Monday, March 8, 2010

Focus on Phrasal Verbs

By Tamara Jones
ESL Instructor, SHAPE Language Center, Belgium
mailto:Belgiumjonestamara@hotmail.com

Don’t Put it off! Covering Phrasal Verbs, that is.

Phrasal verbs are, at best, an irritation to many English students. They are arbitrary in that the verb and preposition combinations often have nothing to do with the actually meaning of the phrasal verb. However, they are also ubiquitous. Once thought to belong solely to the realm of spoken or casual English, phrasal verbs are now acknowledged as being a part of almost every type of English, from news broadcasts to novels to college lectures to thesis papers. They are everywhere. Students have no choice but to learn them, no matter how frustrating the chore may be.

Quite often, phrasal verbs will appear in the later chapters of a grammar text. While I strongly support any exposure to phrasal verbs students can get, I wonder if this is the best place for them.

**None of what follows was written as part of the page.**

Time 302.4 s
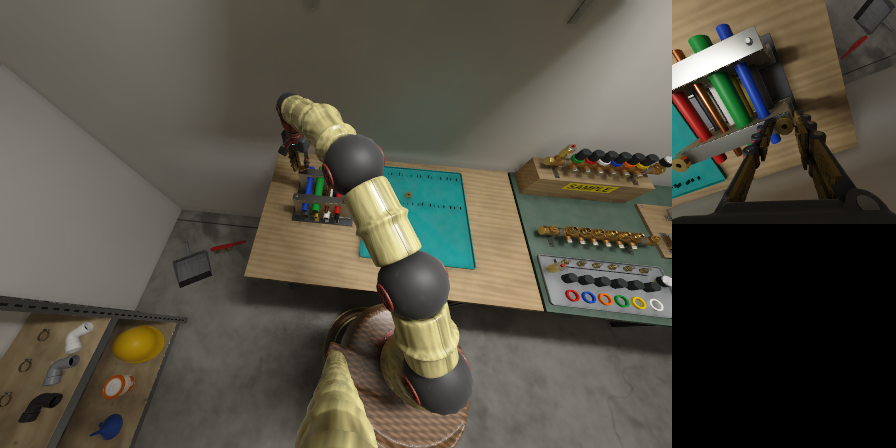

In my opinion, phrasal verbs are more like discrete vocabulary items than grammatical patterns that can be learned and applied in a variety of situations.

Ideally, in my experience, phrasal verbs are best learned in a Listening / Speaking class. (However, because phrasal verbs show up in all kinds of written English as well, they could be certainly addressed in a Reading / Writing context as well.) I think that a Conversation class is a good fit for a phrasal verb lesson because, not only do students need exposure to this target language to be fully effective communicators, but it also gives teachers something concrete to teach in the class, in addition to doing “conversation practice” which can be a bit more difficult to measure. Learning phrasal verbs gives Conversation students the feeling that they are learning something tangible in a subject area which is not.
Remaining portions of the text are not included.